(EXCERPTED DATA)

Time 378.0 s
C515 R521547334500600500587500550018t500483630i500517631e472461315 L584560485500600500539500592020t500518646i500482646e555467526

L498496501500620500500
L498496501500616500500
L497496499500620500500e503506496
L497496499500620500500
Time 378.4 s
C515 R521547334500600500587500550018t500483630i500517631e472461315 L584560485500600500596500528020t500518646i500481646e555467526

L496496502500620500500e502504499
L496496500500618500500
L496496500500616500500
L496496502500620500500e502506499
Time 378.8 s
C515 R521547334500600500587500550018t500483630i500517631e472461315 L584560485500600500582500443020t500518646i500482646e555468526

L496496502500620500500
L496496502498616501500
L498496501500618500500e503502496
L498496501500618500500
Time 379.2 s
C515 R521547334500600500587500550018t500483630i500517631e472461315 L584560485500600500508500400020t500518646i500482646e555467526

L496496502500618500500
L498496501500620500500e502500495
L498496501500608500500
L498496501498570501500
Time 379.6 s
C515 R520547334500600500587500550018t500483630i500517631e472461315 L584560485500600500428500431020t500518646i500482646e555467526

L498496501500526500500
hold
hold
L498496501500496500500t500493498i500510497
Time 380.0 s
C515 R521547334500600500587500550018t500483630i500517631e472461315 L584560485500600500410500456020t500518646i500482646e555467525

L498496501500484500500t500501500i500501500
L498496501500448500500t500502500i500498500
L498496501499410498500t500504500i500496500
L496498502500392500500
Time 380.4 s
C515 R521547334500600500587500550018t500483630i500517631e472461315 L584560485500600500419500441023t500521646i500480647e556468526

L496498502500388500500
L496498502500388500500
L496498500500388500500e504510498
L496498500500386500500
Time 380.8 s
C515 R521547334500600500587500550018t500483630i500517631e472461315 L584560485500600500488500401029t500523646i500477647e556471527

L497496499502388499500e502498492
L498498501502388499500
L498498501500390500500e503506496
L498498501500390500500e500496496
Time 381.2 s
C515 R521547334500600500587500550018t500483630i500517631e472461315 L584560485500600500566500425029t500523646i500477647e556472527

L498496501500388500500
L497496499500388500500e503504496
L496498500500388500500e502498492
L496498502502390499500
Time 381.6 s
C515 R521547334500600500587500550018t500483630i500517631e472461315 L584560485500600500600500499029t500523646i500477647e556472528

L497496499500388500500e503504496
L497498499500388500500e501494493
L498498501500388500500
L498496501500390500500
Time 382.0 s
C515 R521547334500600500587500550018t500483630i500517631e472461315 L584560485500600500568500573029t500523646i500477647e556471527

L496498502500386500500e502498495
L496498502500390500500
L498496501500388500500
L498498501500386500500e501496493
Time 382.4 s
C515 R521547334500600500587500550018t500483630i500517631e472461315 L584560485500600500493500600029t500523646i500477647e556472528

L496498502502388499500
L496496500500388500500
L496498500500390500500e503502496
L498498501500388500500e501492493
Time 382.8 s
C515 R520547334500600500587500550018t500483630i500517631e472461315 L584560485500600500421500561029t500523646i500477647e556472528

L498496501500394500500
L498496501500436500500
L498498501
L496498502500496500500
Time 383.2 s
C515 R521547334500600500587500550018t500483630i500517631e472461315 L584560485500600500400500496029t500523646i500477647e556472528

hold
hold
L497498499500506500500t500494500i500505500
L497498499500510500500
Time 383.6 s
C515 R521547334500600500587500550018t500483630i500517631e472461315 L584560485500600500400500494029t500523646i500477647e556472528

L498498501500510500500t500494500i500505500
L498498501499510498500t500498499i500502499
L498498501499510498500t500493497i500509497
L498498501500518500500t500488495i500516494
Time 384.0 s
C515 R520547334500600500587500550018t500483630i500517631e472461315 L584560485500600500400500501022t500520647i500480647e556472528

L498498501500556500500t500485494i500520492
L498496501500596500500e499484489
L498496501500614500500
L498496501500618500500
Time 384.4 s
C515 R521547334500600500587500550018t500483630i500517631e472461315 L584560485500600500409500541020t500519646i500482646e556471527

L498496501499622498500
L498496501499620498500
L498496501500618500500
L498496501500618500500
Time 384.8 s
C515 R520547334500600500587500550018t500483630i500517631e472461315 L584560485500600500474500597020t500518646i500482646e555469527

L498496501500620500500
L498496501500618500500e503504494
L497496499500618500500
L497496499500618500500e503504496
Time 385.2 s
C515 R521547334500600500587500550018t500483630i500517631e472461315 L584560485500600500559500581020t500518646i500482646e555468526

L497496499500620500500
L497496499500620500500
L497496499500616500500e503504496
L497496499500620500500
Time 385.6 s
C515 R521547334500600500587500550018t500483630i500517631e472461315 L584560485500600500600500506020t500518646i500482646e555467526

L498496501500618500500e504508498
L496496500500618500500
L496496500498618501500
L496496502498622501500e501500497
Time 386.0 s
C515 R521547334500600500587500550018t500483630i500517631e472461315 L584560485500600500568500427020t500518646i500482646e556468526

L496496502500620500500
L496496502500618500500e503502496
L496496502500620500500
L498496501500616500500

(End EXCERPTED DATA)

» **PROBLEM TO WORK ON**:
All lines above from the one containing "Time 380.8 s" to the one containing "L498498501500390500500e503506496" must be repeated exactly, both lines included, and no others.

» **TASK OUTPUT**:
Time 380.8 s
C515 R521547334500600500587500550018t500483630i500517631e472461315 L584560485500600500488500401029t500523646i500477647e556471527

L497496499502388499500e502498492
L498498501502388499500
L498498501500390500500e503506496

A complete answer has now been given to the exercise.